Bennet cleared his throat. “I have failed you as a husband, Franny.” She pressed her lips together, but offered no contradiction.

“After Mother and little Matthew were taken by the fever...” A sob caught in his wife’s throat.

“I blamed you unjustly. The illness that ravaged so many homes was not of your making. That you survived when our babe did not…” His voice faltered as he offered her his handkerchief, and she took it with trembling fingers.

“While you mourned, I retreated into selfishness. I fled our grief, only to return with Mary. Perhaps bringing her to Longbourn was a mistake. I should have left her with her mother.”

“No!” Franny exclaimed. “Do not say that.”

“You cannot deny that Mary is sometimes the forgotten child. We have ignored that poor girl, letting her bumble about on her own with no guidance from either you or me. Is it any wonder she clings to the church and wishes to remain in Meryton with the rector and his wife?”

“That little girl,” Franny whispered, “with those deep, knowing eyes... she mended something in me when our Matthew died, and all you offered were cold words and judgment.” She looked up. “Longbourn is where she belongs.”

“Do you truly believe that?”

“With all my heart, Thomas. The Lord took our son but blessed us with Mary. My only regret is not better understanding her quiet nature when our other daughters are so lively.”

Bennet’s lips curved slightly. “She reads more than Lizzy.”

“Her reading material is suspect. Who in the world introduced her to Fordyce’s Sermons for Young Women?”

Bennet ducked his head and cleared his throat.

“I did, purely as a joke,” he admitted when his wife harrumphed.

“Mary was asking for doctrinal tracts, and I thought she would be amused by the outdated ideas that the moralising fool spouted.” He rubbed the back of his neck.

“Little did I know she would forsake the sound teachings of Holy Scripture for that claptrap.”

“Thank goodness for Mr. Allen and his wealth of knowledge, and the patience to answer all her questions.”

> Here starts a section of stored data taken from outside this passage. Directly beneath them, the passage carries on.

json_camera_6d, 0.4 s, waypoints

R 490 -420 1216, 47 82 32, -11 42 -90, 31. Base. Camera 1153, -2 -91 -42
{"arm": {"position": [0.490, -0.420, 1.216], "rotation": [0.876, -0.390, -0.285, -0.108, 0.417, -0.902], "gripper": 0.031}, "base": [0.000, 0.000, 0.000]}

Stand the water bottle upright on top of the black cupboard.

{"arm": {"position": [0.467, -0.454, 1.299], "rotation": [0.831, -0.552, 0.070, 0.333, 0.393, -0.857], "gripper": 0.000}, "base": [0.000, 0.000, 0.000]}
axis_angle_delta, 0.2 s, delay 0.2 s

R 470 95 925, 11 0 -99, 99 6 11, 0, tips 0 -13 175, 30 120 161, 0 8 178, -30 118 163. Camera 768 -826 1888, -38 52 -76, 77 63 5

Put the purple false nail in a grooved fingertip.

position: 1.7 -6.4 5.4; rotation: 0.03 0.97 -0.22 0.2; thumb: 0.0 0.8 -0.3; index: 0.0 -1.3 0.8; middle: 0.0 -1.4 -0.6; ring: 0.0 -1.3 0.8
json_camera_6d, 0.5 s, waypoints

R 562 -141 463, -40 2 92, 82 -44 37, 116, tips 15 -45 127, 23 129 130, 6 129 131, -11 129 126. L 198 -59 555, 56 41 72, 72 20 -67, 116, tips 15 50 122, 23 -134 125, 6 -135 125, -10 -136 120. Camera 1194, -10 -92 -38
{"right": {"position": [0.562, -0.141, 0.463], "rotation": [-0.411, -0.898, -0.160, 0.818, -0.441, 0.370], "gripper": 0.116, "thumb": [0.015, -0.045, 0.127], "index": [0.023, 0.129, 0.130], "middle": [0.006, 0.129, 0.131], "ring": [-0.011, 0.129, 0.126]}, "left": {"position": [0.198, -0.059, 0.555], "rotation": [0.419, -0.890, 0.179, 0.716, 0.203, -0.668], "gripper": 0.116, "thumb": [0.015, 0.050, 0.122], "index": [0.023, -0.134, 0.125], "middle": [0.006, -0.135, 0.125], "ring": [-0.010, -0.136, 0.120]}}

“Aye, he and his wife have, in many ways, adopted her as one of their own.”

“Thomas,” Franny ventured hesitantly. “Mrs. Allen strongly resembles Mary. Am I wrong in thinking that?”

“You are not mistaken,” he replied. “When I granted Mr. Allen the living at Longbourn, I was aware that Mrs. Allen is the sister of Mary’s mother.”

“Do they know who Mary is?”

“They do.”

“Are you not concerned that Mary’s natural mother might demand money, now that you are an earl?”

“I am not. Mrs. Allen’s sister made more than one mistake in her life, and, sadly, she died in childbirth less than two years after having Mary.” Bennet took his wife’s hand in his and squeezed. “I have entrusted Mrs. Allen to tell Mary the truth when she deems our daughter ready.”

“Mary will be so disappointed in us. I must know when she learns the truth. I want her to understand that though she is not my daughter by blood, she is the daughter of my heart.”